ROME (Reuters) -Raytheon and Lockheed Martin will be the major customers of Avio's planned solid rocket motor plant in the United States, the Italian rocket maker said on Monday.
Raytheon, which is the defence
arm of aerospace giant RTX, and Lockheed Martin will have preferred access to a share of production at the plant, Avio said in separate statements on the two agreements.
Avio has not announced where the plant will be built but has said it will be operational by early 2028.
"This agreement will help establish an additional supplier of solid rocket motors within the U.S.," said Bob Butz, Vice President of Operations, Supply Chain and Quality at Raytheon.

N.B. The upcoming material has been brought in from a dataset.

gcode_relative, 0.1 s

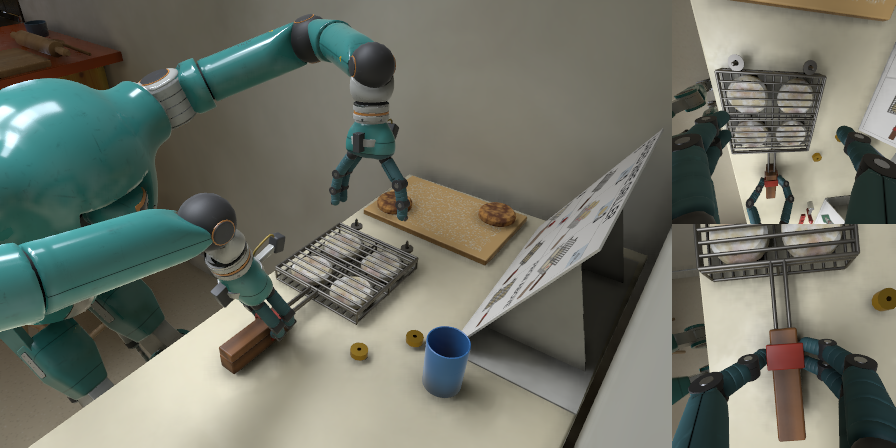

Avio will direct 80% of an ongoing 400 million euro ($466.48 million) capital increase for development of the site, its CEO told Reuters in October.
"The establishment of Avio’s SRM facility will allow us to bring our proven solid propulsion expertise to the United States, contributing to the innovation and development of a critical industrial supply chain," Jim Syring, CEO of Avio USA, said.
The solid rocket motor (SRM) market is growing due to rising military spending globally, particularly for missiles and tactical weapon systems, as countries aim to upgrade their defence capabilities with advanced missile technologies.
The President of Lockheed Martin Missiles and Fire Control Tim Cahill said the collaboration with Avio would allow the group to commit to a "diverse, resilient supply chain for solid rocket motors".
Avio CEO Giulio Ranzo told Reuters that the two deals were "fundamental, and give great solidity" to Avio's U.S. plan.
They come right after Italian state-controlled defence group Leonardo cut its share in Avio to a little more than 19% and said last week that it was not interested in investing further in the group because it is already part of European missile maker MBDA.